China threat continues, India is not bound by land border law: Army Chief
text_fieldsNew Delhi: Chinese military deployment along the eastern Ladakh border still remains a threat despite several rounds of talks between Indian and Chinese Corps Commanders to resolve the longstanding standoff after the Galwan incident.
Army Chief General MM Naravane said the Commander level military talks could see Chinese army disengagement at multiple friction points as the threat in the region has not reduced. However, he reiterated that the present situation on the border is stable and under control.
The army chief was talking to reporters ahead of Army Day on January 15.
Naravane said the situation along the LAC "is stable and under control". He added, however, that India is in a position "to meet whatever is thrown at us in the future". "War or conflict is always an instrument of last resort.
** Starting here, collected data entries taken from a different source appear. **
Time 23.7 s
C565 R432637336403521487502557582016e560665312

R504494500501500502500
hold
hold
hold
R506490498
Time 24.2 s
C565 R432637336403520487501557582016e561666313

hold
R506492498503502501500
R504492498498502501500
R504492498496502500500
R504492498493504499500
But if resorted to, we will come out victorious."
The army chief has stood with the dialogue as an option to resolve the remaining issues with China, though no result is expected after every discussion. However, India is in a position to meet if a warlike situation arises, he said, terming war or conflict as an instrument of last resort.
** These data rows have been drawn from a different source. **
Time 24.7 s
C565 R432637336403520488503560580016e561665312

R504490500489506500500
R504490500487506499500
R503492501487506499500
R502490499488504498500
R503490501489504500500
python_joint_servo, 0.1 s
Naravane has also rejected China's newly enacted land boundary law as the one with which India has no legal binding.
"This law will have no bearing on our bilateral relations and that we do not accept it as such," he said. "India and China have many other agreements and protocols which predate this new law that they have passed. And any new law which is not binding on other countries and which is not legally tenable and is not in keeping with the agreements that we have had in the past, obviously cannot be binding on us," he said.